The final straw occurred when I received a call from SWF one evening. I was home, and did not feel like talking, so I let it go to voice mail. She did not leave a message. She called back shortly thereafter and left a rather angry voice mail saying "I know you're home, I just drove by your house and the lights are on." and hung up. Then a text message saying "Thanks for nothing." and finally, another voice mail, this one sappy and apologetic saying "I'm sorry, I was just upset, I miss you and I want to see you. Please call me it doesn't matter what time."
Needless to say, I didn't call. The next day, I texted that I had been feeling ill and went to sleep early. I began avoiding her at work, making up excuses as to why I couldn't go do things with her. It took a long time for her to "get the hint". She even tried confronting me at one point, and I just responded that we had grown apart, that I was very busy, and had a lot going on. BS, I know, but I didn't want to add fuel to what I already perceived as a full-blown fire.
The strangest part of all of this, is that during the course of this entire thing, SWF got engaged, bought a house with her fiance', got married (I did attend the wedding), got pregnant and had a baby. All wonderful occasions and milestones that should have brought her joy and fulfillment in her life. Instead, she was obsessing over me and every aspect of my life - my boyfriend, my finances, my job, my dogs. She asked other people questions to "check up" on me. She continued to try to maintain a friendship with my best friend.
This was all just too much. I am about a year removed from this situation. I still work with SWF, but make sure I have minimal contact. She sometimes calls or texts, I usually do not answer.
Sometimes I feel badly, thinking she really doesn't have any friends, and what that must feel like.

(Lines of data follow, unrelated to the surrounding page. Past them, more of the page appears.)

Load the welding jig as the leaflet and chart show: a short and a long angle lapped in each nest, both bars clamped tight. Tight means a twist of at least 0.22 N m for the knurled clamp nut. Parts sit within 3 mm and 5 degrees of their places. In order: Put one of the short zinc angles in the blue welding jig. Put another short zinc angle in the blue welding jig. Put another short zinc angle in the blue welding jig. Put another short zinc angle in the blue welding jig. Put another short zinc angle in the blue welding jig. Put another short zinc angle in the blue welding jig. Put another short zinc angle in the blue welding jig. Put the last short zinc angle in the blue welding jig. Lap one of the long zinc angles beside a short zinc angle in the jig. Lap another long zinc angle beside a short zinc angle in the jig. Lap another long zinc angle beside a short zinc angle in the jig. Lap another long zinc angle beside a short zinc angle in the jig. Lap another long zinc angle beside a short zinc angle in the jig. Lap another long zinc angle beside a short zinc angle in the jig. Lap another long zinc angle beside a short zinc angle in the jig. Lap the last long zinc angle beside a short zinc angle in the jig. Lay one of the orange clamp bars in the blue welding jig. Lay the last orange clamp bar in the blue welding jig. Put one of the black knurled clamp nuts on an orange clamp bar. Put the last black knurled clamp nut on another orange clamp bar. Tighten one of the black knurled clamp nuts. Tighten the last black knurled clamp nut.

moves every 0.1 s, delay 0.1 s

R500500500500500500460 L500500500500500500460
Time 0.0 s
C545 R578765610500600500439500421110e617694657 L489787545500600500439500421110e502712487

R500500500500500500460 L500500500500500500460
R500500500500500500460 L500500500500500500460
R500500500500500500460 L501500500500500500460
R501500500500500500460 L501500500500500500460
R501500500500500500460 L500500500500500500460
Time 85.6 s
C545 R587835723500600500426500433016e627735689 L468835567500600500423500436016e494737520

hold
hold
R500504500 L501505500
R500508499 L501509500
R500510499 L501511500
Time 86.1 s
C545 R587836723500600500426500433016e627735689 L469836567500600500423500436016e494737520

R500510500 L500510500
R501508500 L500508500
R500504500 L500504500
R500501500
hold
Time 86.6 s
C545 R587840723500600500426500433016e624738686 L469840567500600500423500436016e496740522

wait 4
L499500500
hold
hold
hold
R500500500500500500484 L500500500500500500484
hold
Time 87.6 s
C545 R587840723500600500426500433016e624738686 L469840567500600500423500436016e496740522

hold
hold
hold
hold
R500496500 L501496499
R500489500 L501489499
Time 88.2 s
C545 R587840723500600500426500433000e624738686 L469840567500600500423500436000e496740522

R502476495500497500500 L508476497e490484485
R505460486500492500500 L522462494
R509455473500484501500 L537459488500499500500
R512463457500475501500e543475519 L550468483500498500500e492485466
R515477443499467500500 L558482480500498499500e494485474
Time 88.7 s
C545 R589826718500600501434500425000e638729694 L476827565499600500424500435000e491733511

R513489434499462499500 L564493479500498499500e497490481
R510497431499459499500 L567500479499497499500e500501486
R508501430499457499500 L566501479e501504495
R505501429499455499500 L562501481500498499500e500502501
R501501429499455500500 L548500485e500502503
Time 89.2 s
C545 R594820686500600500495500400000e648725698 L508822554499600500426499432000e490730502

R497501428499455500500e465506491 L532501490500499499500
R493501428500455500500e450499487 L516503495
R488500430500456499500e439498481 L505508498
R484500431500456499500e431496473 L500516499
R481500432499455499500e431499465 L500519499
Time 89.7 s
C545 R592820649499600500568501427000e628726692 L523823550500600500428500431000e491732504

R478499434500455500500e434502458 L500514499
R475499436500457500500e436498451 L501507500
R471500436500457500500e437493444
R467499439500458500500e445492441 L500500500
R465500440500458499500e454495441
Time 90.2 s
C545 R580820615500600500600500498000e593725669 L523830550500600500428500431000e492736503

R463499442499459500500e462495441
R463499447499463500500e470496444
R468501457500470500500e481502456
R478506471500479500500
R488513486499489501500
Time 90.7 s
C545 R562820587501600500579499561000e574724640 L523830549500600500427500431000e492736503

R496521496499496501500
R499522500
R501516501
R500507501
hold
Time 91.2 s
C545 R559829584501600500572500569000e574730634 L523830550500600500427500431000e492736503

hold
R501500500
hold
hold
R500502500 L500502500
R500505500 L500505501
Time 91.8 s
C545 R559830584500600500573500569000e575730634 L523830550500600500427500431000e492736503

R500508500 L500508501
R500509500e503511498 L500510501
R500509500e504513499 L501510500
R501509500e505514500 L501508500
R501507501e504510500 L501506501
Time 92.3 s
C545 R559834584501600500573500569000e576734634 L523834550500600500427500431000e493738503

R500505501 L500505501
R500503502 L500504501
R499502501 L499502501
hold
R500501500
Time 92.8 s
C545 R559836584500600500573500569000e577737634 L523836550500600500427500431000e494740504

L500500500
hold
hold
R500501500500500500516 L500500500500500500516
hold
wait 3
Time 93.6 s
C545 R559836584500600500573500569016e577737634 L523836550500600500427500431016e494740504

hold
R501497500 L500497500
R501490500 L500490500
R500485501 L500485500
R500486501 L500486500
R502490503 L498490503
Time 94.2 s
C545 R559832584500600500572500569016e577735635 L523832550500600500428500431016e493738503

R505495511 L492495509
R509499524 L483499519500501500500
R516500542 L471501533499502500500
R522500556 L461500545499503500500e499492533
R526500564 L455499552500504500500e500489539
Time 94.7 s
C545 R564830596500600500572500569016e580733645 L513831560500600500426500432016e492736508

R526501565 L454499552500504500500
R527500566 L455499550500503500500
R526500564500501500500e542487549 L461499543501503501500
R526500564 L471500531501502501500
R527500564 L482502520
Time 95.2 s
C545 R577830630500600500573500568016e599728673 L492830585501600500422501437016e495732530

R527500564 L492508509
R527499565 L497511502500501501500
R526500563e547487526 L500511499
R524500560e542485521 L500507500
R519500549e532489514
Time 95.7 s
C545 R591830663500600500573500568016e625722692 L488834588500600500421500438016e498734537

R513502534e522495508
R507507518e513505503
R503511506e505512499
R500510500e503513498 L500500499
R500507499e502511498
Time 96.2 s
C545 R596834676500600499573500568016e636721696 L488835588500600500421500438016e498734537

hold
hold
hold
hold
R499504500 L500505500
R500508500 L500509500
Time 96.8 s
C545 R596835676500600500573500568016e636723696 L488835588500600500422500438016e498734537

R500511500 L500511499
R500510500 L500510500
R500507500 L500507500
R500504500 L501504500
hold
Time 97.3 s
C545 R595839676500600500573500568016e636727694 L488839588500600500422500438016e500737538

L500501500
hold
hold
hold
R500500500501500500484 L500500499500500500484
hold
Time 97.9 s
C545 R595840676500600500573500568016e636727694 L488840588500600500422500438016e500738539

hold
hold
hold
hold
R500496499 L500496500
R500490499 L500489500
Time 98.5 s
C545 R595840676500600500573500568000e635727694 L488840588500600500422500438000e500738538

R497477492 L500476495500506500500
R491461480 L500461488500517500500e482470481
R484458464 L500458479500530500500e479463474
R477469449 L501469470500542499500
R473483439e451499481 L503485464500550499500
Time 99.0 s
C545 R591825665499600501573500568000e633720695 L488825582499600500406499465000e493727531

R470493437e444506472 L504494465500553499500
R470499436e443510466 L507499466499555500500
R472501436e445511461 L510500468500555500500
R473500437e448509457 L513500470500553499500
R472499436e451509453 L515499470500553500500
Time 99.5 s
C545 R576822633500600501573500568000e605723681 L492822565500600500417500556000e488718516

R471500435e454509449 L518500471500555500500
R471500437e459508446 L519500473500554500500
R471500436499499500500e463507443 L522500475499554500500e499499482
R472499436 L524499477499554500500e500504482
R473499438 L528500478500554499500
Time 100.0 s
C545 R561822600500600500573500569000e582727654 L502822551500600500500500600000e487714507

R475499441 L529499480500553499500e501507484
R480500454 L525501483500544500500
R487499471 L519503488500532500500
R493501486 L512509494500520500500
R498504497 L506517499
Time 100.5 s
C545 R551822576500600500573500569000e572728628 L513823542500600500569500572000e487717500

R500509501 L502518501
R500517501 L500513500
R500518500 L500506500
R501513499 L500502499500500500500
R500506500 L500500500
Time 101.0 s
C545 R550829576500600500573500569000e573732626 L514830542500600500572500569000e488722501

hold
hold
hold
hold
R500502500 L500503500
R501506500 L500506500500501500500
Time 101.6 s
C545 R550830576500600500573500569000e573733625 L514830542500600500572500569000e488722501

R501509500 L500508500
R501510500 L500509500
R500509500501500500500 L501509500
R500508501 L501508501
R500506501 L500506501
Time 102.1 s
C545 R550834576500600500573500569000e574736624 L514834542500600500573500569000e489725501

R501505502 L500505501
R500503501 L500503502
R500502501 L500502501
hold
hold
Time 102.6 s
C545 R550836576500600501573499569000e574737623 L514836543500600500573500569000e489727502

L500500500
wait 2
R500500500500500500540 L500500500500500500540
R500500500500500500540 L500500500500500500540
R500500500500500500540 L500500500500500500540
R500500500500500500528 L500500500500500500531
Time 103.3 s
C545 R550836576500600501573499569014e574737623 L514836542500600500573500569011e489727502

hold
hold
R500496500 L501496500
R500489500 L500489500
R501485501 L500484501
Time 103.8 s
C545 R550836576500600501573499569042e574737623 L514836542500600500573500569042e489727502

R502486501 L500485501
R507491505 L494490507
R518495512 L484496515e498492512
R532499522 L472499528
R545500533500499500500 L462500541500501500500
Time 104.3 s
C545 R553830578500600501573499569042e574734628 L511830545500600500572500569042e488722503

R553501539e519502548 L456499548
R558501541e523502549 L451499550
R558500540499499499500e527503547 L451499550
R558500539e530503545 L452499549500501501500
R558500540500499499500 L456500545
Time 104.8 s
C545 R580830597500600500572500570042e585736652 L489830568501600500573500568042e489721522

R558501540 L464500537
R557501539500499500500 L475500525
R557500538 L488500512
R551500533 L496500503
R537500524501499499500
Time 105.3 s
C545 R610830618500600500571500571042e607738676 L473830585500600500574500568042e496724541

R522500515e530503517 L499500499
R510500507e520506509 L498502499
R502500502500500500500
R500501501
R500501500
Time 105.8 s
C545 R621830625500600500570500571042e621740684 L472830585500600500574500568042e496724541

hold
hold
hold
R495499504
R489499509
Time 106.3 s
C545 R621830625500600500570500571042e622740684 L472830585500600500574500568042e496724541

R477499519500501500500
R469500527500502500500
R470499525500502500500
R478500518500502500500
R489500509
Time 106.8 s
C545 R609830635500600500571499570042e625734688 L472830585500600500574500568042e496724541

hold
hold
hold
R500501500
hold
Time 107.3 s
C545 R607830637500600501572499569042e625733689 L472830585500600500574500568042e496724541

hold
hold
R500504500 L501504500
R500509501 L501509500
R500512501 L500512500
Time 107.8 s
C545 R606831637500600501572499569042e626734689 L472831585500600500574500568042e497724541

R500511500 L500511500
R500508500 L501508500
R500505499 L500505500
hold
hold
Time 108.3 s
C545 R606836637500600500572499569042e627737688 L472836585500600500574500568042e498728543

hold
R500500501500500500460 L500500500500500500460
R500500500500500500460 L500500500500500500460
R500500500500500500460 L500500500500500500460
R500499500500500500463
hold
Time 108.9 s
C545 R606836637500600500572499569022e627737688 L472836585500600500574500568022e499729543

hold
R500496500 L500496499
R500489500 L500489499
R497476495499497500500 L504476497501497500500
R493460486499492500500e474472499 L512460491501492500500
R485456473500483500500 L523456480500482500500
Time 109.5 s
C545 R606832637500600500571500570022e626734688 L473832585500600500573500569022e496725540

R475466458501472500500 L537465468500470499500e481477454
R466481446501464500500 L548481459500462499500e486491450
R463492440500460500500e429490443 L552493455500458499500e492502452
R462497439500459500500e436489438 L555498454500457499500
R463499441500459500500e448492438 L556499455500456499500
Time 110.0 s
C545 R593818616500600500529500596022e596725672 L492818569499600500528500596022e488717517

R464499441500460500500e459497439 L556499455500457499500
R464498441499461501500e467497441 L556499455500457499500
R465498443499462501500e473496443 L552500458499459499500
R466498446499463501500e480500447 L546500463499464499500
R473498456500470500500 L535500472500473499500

But I then remind myself that the friends I want in my life are positive, supportive people who are there because they truly like me, not for some weird symbiotic quid-pro-quo dependent relationship.
Why am I writing about this now? Well, I saw SWF at work today, she was eavesdropping on a conversation I was having with someone else, and it reminded me why I decided to cut ties with this person. I truly hope that she finds the love and happiness in her life that she seems to crave. Perhaps with time, and a growing family, she will. In the meantime, I have moved on, learned my lesson, and feel validated in my decision. Friendships are sometimes a rocky road, but I feel that at least with this experience, I have grown as a person, and am all the wiser for it.
she sounds creepy and needy and i would have no trouble at all just coming out and telling her that!